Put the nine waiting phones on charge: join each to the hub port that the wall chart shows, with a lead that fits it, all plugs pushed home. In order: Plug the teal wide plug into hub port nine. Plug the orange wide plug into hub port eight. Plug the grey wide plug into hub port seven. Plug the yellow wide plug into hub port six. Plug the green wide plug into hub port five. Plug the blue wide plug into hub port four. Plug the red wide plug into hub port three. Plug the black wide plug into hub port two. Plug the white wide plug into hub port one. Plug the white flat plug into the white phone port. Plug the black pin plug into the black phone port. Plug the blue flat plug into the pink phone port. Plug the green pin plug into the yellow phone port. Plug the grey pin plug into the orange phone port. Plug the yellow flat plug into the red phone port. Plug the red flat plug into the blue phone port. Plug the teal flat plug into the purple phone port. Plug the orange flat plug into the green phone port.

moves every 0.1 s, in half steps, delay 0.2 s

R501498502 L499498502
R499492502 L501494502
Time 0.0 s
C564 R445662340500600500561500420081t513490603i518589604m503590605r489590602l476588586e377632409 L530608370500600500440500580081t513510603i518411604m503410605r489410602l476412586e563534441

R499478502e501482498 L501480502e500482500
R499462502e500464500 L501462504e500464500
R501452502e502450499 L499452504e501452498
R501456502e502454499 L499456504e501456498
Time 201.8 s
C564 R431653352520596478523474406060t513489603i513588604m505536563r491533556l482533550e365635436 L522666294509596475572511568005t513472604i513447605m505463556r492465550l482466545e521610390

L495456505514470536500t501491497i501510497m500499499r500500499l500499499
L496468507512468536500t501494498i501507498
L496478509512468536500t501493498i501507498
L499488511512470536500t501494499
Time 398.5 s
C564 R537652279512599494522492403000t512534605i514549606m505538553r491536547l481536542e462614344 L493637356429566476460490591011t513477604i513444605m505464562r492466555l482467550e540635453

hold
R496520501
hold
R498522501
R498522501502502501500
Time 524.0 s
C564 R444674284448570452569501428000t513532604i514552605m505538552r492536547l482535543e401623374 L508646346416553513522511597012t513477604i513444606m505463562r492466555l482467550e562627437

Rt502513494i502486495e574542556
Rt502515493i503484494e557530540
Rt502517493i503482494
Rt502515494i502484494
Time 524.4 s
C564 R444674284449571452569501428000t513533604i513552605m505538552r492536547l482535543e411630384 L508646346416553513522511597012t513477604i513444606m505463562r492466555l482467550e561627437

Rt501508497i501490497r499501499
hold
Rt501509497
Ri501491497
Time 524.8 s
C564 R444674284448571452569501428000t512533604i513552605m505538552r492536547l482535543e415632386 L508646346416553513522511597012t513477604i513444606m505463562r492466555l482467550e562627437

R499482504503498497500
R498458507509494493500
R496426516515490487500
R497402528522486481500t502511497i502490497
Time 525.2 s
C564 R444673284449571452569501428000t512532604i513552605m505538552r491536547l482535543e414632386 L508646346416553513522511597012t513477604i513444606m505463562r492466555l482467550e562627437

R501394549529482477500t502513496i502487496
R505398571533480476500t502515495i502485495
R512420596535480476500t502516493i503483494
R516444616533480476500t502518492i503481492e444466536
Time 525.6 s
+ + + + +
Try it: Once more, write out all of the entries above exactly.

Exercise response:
Put the nine waiting phones on charge: join each to the hub port that the wall chart shows, with a lead that fits it, all plugs pushed home. In order: Plug the teal wide plug into hub port nine. Plug the orange wide plug into hub port eight. Plug the grey wide plug into hub port seven. Plug the yellow wide plug into hub port six. Plug the green wide plug into hub port five. Plug the blue wide plug into hub port four. Plug the red wide plug into hub port three. Plug the black wide plug into hub port two. Plug the white wide plug into hub port one. Plug the white flat plug into the white phone port. Plug the black pin plug into the black phone port. Plug the blue flat plug into the pink phone port. Plug the green pin plug into the yellow phone port. Plug the grey pin plug into the orange phone port. Plug the yellow flat plug into the red phone port. Plug the red flat plug into the blue phone port. Plug the teal flat plug into the purple phone port. Plug the orange flat plug into the green phone port.

moves every 0.1 s, in half steps, delay 0.2 s

R501498502 L499498502
R499492502 L501494502
Time 0.0 s
C564 R445662340500600500561500420081t513490603i518589604m503590605r489590602l476588586e377632409 L530608370500600500440500580081t513510603i518411604m503410605r489410602l476412586e563534441

R499478502e501482498 L501480502e500482500
R499462502e500464500 L501462504e500464500
R501452502e502450499 L499452504e501452498
R501456502e502454499 L499456504e501456498
Time 201.8 s
C564 R431653352520596478523474406060t513489603i513588604m505536563r491533556l482533550e365635436 L522666294509596475572511568005t513472604i513447605m505463556r492465550l482466545e521610390

L495456505514470536500t501491497i501510497m500499499r500500499l500499499
L496468507512468536500t501494498i501507498
L496478509512468536500t501493498i501507498
L499488511512470536500t501494499
Time 398.5 s
C564 R537652279512599494522492403000t512534605i514549606m505538553r491536547l481536542e462614344 L493637356429566476460490591011t513477604i513444605m505464562r492466555l482467550e540635453

hold
R496520501
hold
R498522501
R498522501502502501500
Time 524.0 s
C564 R444674284448570452569501428000t513532604i514552605m505538552r492536547l482535543e401623374 L508646346416553513522511597012t513477604i513444606m505463562r492466555l482467550e562627437

Rt502513494i502486495e574542556
Rt502515493i503484494e557530540
Rt502517493i503482494
Rt502515494i502484494
Time 524.4 s
C564 R444674284449571452569501428000t513533604i513552605m505538552r492536547l482535543e411630384 L508646346416553513522511597012t513477604i513444606m505463562r492466555l482467550e561627437

Rt501508497i501490497r499501499
hold
Rt501509497
Ri501491497
Time 524.8 s
C564 R444674284448571452569501428000t512533604i513552605m505538552r492536547l482535543e415632386 L508646346416553513522511597012t513477604i513444606m505463562r492466555l482467550e562627437

R499482504503498497500
R498458507509494493500
R496426516515490487500
R497402528522486481500t502511497i502490497
Time 525.2 s
C564 R444673284449571452569501428000t512532604i513552605m505538552r491536547l482535543e414632386 L508646346416553513522511597012t513477604i513444606m505463562r492466555l482467550e562627437

R501394549529482477500t502513496i502487496
R505398571533480476500t502515495i502485495
R512420596535480476500t502516493i503483494
R516444616533480476500t502518492i503481492e444466536
Time 525.6 s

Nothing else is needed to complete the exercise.